Probably not the best plan.  In one of her always excellent podcasts called, “The Courage to Love,” Tara Brach asserts that moving away from love is actually moving away from the best and most authentic part of ourselves.  Which is not hard to recognize when we stop and think about it. When do we feel best about ourselves? When we’re loving and kind.  When do we feel best about the world? When we’re receiving love and kindness. It really IS hard wired into us: even a baby happily recognizes a smile and is frightened by a scowl.

As Brach points out, though, it can be difficult to remember that.  We are right now JUST starting to evolve out of that fight, flight or freeze response that’s always lurking in our amygdalas.  When someone shuts us down, when someone breaks our hearts, it feels like danger, like a terrible threat to our very being and we want to fight back against them, run away, or become emotionally frozen in place.  (Never again!
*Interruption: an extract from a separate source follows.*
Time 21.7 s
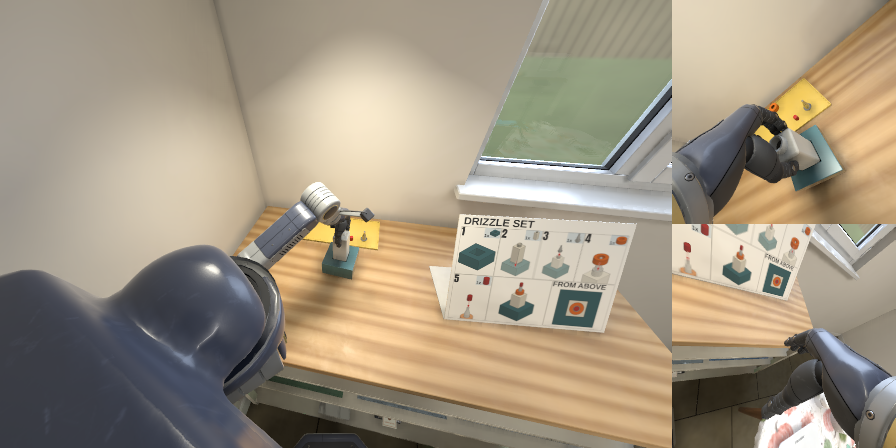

Ever!)

We do have a couple of assets that we’ve evolved into, though, that can help:  consciousness and intentionality. We can consciously recognize our emotions and just sit with them.  “Okay, I hurt like hell. I feel betrayed. I feel like I can’t trust anyone.”  And that’s okay.

And we can intentionally move toward love.  “Okay, I really hurt but I recognize that I’m a loving, caring person and I’m not going to let someone else remove love from my heart.  I claim my autonomy and I choose love.”

We can also remember that the Heart Chakra just feels love and it doesn’t discriminate about where it’s coming from.  It’s wonderful to receive love from another human being but it’s not the only source.

When we’re broken hearted we can bring in a lot of self-love.  We can write out affirmations about what good, loving and deserving people we are.  We can visualize ourselves bathed in love and compassion and we can be especially nourishing and kind to ourselves.

Divine love can be another source for many people.  In Red Tara practice meditators will visualize Tara hovering before them, sending golden beams of love into their bodies and hearts.  We can do the same practice and replace Tara with the deity, spirit guide, or angel of our choice.

And, of course, we can just love.  Love generates love. The more we act with loving kindness and compassion toward our fellow travelers on the earth plane, the more the heart chakra opens and heals.  The more it opens, the more love we attract and receive.